We study how to build AI systems that remain reliable, consistent, and safe when deployed in the real world—where data is messy, environments change, and uncertainty is the norm. Our research focuses on the foundations of robust perception: how machines can interpret sensory input accurately and generalize their understanding across diverse and shifting conditions. We aim to identify the failure modes of modern AI systems and develop principled methods to improve their resilience, from model design and training paradigms to evaluation protocols. Ultimately, our goal is to enable AI systems that can perceive and reason effectively in the open world.

Multi-modal AI

We explore how to build AI systems that can perceive and reason across multiple modalities—such as images, text, audio, and beyond—to form a coherent understanding of the world.

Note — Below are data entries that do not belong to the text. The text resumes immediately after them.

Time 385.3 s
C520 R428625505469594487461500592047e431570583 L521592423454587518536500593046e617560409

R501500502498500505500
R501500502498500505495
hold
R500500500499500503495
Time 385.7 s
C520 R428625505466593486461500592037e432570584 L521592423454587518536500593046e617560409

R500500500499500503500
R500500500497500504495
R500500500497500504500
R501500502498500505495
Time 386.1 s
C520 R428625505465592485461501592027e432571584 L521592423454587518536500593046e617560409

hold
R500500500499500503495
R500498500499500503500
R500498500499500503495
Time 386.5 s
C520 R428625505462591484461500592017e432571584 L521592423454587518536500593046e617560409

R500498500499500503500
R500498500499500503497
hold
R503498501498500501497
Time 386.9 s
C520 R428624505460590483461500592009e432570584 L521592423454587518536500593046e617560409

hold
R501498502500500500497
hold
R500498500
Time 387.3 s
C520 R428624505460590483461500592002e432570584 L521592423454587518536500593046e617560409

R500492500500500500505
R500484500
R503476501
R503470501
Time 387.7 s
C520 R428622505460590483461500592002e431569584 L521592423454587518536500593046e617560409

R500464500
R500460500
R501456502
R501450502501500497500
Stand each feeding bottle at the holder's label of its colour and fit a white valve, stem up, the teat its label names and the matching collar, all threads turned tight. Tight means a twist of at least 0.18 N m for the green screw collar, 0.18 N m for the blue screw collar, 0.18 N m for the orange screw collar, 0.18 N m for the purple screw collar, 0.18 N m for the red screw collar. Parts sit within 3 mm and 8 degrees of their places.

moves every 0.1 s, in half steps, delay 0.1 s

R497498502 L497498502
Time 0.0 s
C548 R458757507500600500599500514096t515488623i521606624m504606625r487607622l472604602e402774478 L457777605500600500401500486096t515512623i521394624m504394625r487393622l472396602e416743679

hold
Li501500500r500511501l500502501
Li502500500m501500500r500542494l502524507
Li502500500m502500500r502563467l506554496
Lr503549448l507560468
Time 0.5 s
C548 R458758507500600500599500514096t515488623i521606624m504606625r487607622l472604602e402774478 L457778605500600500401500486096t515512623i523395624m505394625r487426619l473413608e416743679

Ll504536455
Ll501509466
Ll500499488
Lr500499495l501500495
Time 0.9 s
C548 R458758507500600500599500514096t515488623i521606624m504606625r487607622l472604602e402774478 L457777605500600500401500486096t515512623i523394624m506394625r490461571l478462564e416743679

Inspired by the human brain's ability to integrate diverse sensory inputs into unified representations, we aim to develop AI systems that exhibit similar multi-modal coherence. Our research focuses on learning aligned representations across modalities, developing models that can ground language in perception, and enabling AI to perform complex reasoning that spans both visual and linguistic understanding. We are especially interested in the challenges of ambiguity, grounding, and cross-modal generalization, all of which are fundamental to building AI that can interact naturally and intelligently with the world.

Generative AI

We investigate how to build generative AI systems that can produce and manipulate content across a wide range of modalities, including text, images, audio, and video. Generative models hold enormous potential for creativity, communication, and problem-solving—but realizing that potential requires addressing key challenges around coherence, controllability, and safety. Our research explores how to design models that generate content with consistency and fidelity, follow user intent accurately, and remain reliable under diverse and complex prompts. We are particularly interested in the foundations of generative alignment: how to ensure that model outputs are not only plausible and creative, but also grounded, trustworthy, and appropriate for real-world use.